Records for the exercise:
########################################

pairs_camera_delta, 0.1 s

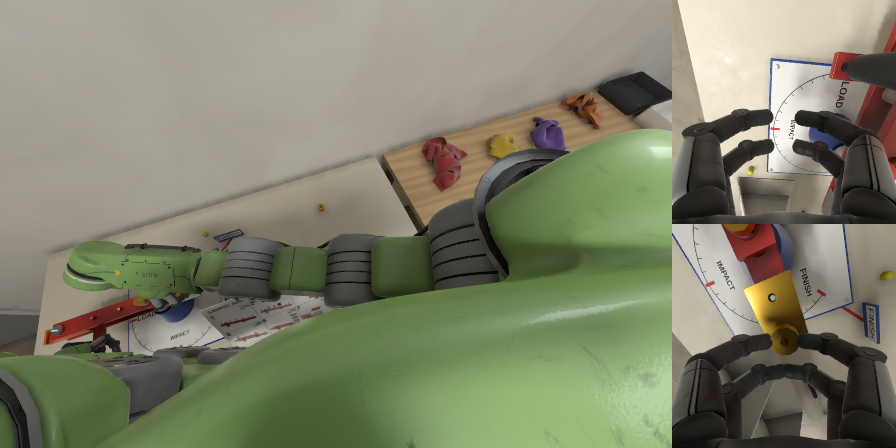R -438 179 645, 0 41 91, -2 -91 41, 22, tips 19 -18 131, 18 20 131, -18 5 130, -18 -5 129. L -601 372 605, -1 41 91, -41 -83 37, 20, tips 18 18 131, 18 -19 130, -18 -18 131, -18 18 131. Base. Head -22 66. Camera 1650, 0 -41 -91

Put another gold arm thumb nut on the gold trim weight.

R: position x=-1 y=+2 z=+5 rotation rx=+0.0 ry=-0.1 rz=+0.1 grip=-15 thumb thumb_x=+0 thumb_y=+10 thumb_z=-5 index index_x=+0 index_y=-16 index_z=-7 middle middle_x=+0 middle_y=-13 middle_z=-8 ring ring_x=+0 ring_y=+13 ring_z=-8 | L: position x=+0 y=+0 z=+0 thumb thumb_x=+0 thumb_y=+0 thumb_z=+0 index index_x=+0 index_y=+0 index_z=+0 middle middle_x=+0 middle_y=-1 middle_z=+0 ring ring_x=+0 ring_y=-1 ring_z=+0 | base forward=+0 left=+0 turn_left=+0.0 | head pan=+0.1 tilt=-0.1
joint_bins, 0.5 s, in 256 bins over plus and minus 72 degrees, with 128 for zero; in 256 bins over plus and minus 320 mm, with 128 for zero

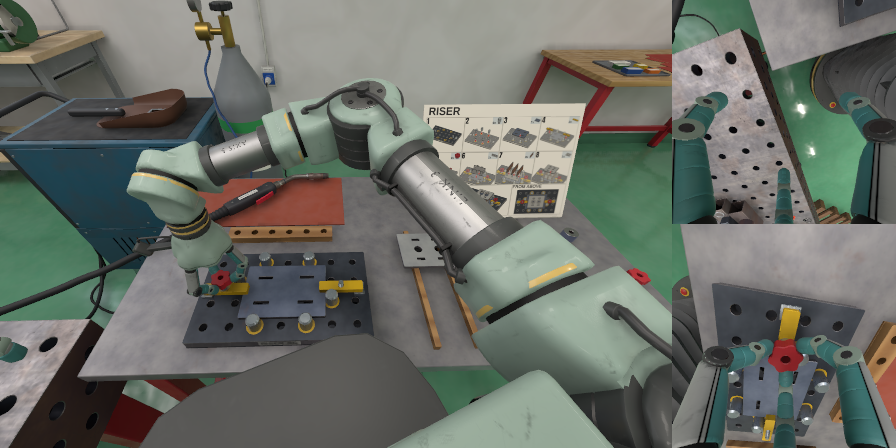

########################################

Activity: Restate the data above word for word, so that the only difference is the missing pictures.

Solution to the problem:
pairs_camera_delta, 0.1 s

R -438 179 645, 0 41 91, -2 -91 41, 22, tips 19 -18 131, 18 20 131, -18 5 130, -18 -5 129. L -601 372 605, -1 41 91, -41 -83 37, 20, tips 18 18 131, 18 -19 130, -18 -18 131, -18 18 131. Base. Head -22 66. Camera 1650, 0 -41 -91

Put another gold arm thumb nut on the gold trim weight.

R: position x=-1 y=+2 z=+5 rotation rx=+0.0 ry=-0.1 rz=+0.1 grip=-15 thumb thumb_x=+0 thumb_y=+10 thumb_z=-5 index index_x=+0 index_y=-16 index_z=-7 middle middle_x=+0 middle_y=-13 middle_z=-8 ring ring_x=+0 ring_y=+13 ring_z=-8 | L: position x=+0 y=+0 z=+0 thumb thumb_x=+0 thumb_y=+0 thumb_z=+0 index index_x=+0 index_y=+0 index_z=+0 middle middle_x=+0 middle_y=-1 middle_z=+0 ring ring_x=+0 ring_y=-1 ring_z=+0 | base forward=+0 left=+0 turn_left=+0.0 | head pan=+0.1 tilt=-0.1
joint_bins, 0.5 s, in 256 bins over plus and minus 72 degrees, with 128 for zero; in 256 bins over plus and minus 320 mm, with 128 for zero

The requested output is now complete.